Media Center

Promote the use of iodized salt in Tibetan villages

16/01/2007

Iodized salt consumption in Tibet is a low as 34% percent compared with a national average of 95% for the whole of China according to 2002 national survey. UNICEF Consultant Wang Jing's assignment was to learn from the women about why the villagers used rock salt. After first explaining to them the benefits of iodized salt, the aim was then to work with the rural women on developing picture stories. These stories would communicate the benefits of iodized salt in their own language and using photographs taken by the women themselves. In this way,the women could develop messages reflecting local perceptions and culture, thereby overcoming the constraints on iodized salt use. It was a process which took five days but the picture stories can now be used to bring the message of iodized salt to other villages in Tibet.
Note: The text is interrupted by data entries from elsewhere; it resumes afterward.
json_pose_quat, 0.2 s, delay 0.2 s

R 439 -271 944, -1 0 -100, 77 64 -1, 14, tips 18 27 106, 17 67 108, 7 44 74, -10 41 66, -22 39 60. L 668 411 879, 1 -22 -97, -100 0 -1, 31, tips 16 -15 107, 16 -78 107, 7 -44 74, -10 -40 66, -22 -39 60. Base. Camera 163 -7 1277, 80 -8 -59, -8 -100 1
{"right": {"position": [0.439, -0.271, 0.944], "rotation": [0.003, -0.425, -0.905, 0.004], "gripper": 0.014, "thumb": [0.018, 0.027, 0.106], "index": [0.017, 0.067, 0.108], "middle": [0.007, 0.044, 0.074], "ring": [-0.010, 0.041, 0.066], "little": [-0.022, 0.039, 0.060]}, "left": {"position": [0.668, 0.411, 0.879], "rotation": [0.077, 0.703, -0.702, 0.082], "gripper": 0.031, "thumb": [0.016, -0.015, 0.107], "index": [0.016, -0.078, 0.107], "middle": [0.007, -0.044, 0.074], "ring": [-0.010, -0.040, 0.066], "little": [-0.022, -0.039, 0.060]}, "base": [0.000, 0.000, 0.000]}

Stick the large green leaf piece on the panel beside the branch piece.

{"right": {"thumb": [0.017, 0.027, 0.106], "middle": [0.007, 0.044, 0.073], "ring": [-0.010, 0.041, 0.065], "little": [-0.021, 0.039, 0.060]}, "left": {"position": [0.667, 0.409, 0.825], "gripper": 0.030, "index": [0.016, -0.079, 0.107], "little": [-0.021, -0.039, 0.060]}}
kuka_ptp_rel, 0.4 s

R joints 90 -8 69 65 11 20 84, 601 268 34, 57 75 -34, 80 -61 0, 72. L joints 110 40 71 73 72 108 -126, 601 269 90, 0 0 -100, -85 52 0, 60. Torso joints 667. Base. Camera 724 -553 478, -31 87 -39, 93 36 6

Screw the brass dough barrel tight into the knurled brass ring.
WHY USING IODIZED SALT IS BETTER THAN USING ROCK SALT

 
Sangje was on her way home after bartering a bucket of wheat for a bag of rock salt.
  
 
…when she ran into two staff from the IDD project who asked her where she had been. Sangje told them she had been to the market to barter a bag of salt for her family.
 
 
The IDD staff explained to Sangje why it was better to use iodized salt. Adding iodine to salt was good for the brain development and will make children healthier, stronger and cleverer. Rock salt has none of these benefits.

 
Sangje liked the idea and went back home with a bag of iodized salt they gave her.

 
Sangje went home to find her husband  using rock salt to make  Suyou Tea. She told her husband that using iodized salt was good for the family's health. Her husband Gesang, told her that rock salt was cheaper and could be bartered for buck wheat .

Sangje insisted that health was more important than price and that we could save cash by selling the buck wheat to buy iodized salt.

 
Gesang thought it over and that night he used iodized salt for the cooking, adding the salt at the very last minute so that the heat would not destroy the iodine in the salt.